STRIP TEASE INTÉGRAL

5 portraits de l’air du temps

Cinq portraits de personnalités hors du commun traduisant des tendances ou des faits de société. Des influenceuses, une femme qui se lance dans le théâtre, une mère adepte du zéro déchet, un médecin hypocondriaque, un médecin légiste…

Beaucoup des jeunes spectateurs ne connaissent sans doute pas l’émission télé belge Striptease, série documentaire diffusée de 1985 à 2012 (900 sujets réalisés), ayant connu de multiples rediffusions, dont le principe à l’époque novateur était de proposer des portraits de personnes, souvent dans la vie de tous les jours, en laissant tout commentaire de côté, les protagonistes devenant le seul sujet. Ses créateurs, Jean Libon et Marco Lamensch sont depuis passé au long métrage avec des documentaires éclairés tels que "Ni Juge Ni Soumise" ou l'excellent "Poulet Frites", issu lui-même de rushes de l'émission. Pour célébrer les 40 ans de l’émission, Le Bureau et Apollo Films nous proposent cet épisode spécial, mettant en boîte pas moins de 5 portraits différents, en lien toujours avec l'air du temps : les influenceurs et l’argent facile, le stand Up et l’envie de divertir, l’obsession écologique, le surmenage des personnels soignants, la possibilité de changer de vie.

Le film s’ouvre avec le portrait hallucinant d’indécence d’une influenceuse ("L'Odeur de l'essence"), accompagnée de deux autres (un homme et une femme) dans un voyage à Dubaï, où elle va devoir encourager ses suiveurs (« followers ») à investir dans des appartement de luxe dans une ville tentaculaire. Les dialogues révélateurs d’une déconnexion avec la réalité en termes de revenus comme d’enjeux sociaux ou environnementaux débouchent sur une pathétique et exhibitionniste visite d’un quartier « pauvre » appelé le ghetto, où vivent les vrais locaux. On rit jaune face à d'odieux dialogues qui laissent bras ballants dans leurs contradictions (« on est simples, mais refaites », « je n’ai pas besoin d’amis »), et cette puissante symbolique d’un monde à deux vitesses qui ne tourné plus rond. Suit le portrait d’une femme désireuse de changer de vie ("Miroir, mon beau miroir") à l’aube d’une probable fin de carrière et se lançant dans le one woman show en Off du festival d’Avignon. Le reportage met à la fois en exergue, avec un certain humour, les conditions désastreuses d’exercice des intermittents hors système et des artistes inconnus (voir la taille de la salle et surtout de la pseudo loge derrière un simple rideau), l’égocentrisme indispensable à ce genre de mise en avant de soi, et les problèmes inhérents aux couples qui « travaillent » ensemble, le mari donnant un coup de main technique, tout en gardant un regard lucide sur ce qui se passe.

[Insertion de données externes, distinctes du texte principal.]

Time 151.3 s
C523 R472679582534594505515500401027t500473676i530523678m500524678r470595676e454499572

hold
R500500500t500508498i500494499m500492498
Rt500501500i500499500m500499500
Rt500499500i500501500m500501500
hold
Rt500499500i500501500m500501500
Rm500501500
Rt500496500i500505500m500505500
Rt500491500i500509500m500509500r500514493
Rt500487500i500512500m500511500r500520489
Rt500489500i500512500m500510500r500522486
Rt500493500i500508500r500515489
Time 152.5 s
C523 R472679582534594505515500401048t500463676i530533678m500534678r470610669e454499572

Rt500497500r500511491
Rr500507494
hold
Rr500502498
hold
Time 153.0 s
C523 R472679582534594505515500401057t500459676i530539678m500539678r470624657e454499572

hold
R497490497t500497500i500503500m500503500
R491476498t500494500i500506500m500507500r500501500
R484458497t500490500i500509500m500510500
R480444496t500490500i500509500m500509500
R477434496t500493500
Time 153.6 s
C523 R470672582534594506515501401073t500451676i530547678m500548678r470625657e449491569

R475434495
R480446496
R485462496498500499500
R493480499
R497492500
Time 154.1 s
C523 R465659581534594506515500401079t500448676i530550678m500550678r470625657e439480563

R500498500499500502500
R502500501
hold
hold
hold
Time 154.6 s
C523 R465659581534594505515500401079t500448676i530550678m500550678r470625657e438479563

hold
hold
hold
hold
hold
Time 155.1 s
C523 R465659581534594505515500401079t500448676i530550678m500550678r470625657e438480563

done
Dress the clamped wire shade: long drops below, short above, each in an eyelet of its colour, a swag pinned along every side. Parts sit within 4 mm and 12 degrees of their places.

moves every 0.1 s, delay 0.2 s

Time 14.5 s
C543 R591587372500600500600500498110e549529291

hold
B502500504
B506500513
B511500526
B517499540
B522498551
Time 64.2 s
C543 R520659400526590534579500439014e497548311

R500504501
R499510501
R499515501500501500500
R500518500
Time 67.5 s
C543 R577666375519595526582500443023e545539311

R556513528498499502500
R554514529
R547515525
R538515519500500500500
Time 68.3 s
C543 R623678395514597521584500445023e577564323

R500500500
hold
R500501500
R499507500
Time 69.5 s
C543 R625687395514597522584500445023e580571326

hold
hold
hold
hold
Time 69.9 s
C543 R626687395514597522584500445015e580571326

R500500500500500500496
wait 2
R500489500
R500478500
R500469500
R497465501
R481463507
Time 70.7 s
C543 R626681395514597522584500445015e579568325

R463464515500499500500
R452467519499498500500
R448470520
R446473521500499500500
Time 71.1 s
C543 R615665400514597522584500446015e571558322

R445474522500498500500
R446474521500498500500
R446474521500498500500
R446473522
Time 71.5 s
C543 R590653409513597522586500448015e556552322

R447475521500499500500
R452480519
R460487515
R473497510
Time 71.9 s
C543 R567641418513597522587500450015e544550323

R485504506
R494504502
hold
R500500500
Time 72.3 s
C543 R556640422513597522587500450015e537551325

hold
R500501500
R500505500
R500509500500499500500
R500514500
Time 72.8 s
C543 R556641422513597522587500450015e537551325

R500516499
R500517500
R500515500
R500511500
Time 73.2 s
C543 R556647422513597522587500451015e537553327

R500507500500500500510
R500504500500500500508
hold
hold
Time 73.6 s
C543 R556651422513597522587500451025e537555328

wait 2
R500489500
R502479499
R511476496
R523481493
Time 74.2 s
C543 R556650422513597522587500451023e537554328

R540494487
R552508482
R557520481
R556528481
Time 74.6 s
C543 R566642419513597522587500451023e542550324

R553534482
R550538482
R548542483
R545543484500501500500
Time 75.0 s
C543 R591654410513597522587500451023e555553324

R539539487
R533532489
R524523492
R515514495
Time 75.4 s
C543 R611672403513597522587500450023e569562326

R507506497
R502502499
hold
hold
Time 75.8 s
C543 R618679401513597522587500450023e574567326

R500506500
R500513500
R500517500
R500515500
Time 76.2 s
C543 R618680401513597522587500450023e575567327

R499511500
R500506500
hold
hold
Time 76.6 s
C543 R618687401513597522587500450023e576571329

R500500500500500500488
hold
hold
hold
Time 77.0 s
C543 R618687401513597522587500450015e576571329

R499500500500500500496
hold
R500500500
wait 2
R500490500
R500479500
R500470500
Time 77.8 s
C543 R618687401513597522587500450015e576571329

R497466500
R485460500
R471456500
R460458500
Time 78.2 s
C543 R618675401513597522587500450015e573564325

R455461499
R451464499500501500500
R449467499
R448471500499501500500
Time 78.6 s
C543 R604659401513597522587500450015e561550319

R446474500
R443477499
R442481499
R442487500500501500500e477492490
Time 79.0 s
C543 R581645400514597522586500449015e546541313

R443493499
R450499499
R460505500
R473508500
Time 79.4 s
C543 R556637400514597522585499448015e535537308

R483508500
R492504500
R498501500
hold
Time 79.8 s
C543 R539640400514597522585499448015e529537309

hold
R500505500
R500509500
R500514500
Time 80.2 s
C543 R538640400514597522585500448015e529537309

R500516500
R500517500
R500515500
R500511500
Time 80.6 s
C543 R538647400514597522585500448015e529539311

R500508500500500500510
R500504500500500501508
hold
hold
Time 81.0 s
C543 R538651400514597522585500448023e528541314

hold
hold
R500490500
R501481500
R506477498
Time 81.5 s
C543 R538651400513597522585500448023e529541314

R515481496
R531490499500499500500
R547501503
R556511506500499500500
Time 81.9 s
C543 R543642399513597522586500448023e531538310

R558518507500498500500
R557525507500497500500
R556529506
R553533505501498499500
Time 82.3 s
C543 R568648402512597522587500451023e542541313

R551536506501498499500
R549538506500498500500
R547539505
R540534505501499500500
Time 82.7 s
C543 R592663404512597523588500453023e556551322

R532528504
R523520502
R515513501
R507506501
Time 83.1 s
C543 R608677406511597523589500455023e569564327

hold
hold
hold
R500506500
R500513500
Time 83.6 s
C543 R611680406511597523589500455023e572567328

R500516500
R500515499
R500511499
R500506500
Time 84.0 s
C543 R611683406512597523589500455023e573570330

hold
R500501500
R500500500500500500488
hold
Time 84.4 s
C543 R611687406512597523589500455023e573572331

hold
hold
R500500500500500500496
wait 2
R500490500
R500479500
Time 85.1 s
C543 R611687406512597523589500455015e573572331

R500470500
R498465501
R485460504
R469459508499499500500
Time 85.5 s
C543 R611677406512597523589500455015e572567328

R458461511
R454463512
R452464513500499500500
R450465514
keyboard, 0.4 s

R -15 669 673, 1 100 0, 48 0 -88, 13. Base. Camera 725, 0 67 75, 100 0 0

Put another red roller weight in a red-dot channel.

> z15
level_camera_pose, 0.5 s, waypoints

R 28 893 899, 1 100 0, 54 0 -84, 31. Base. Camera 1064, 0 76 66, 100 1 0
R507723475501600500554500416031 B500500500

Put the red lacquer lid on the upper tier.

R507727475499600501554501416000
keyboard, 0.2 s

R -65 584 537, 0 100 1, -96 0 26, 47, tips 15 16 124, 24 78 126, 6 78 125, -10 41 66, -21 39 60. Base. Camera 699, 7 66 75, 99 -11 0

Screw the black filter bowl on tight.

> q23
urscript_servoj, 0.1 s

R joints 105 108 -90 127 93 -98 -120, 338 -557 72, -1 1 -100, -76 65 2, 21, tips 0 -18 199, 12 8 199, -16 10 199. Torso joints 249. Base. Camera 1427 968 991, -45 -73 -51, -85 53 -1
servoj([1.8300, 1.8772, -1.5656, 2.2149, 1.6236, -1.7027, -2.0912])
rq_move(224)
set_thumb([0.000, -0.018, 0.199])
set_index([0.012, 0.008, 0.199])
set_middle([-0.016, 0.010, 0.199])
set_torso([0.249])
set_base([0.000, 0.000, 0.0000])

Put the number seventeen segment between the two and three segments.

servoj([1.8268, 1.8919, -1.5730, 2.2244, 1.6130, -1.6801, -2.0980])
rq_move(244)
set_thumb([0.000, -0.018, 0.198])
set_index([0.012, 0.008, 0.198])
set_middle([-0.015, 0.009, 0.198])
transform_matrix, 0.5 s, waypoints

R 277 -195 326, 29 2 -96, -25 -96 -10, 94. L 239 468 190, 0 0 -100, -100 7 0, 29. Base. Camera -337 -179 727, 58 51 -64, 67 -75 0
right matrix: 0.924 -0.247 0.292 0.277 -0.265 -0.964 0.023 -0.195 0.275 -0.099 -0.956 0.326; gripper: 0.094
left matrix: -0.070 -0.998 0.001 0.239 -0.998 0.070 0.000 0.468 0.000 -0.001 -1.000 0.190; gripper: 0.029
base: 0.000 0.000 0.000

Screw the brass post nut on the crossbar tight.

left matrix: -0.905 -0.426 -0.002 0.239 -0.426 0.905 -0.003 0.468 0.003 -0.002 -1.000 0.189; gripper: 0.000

Troisième portrait, un peu plus court, celui d’une mère obsédée par les gestes écologiques "Zéro Déchet"). Entre explications des avantages des lingettes tissus lavables comme papier WC, récupération de vieux vêtements, bocal à chantilly, on assiste à des injonctions sur le zéro déchet auxquelles certains membres de la famille renvoient quelques contradictions ou oppositions. Assez incroyable, le quatrième portrait est celui d’un médecin exerçant en hôpital ("Les Antécédents Familiaux"), particulièrement préoccupé par sa propre santé. Proche de la comédie, ce segment montre comment la recherche d’antécédents familiaux et la proximité de collègues compatissants, ne va faire qu’emprirer son caractère hypocondriaque. Agaçant pour son entourage, surtout considérant la situation de sa femme, que l’on découvrira sur le tard, le personnage est néanmoins étrangement attachant et l'ensemble au final très émouvant. Enfin, apres quelques prémisses entre les autres segments, par de petits inserts (notamment des policiers apportant un cadavre dans un sac), le dernier portrait sera, clinique et froid, celui d’un homme pratiquant des autopsies ("Bidoche"), dont on découvrira dans les dernières minutes l’étonnante autre vie, tel un ultime contraste. Dévoilant des vies aussi quelconques que hors du commun, "Strip Tease Intégral" observe ses sujets à la bonne distance, symboles d'un monde moderne inquiétant, sans jamais les juger, chacun étant libre d’y voir ou d’y projeter une certaine tendresse ou une autre sensation.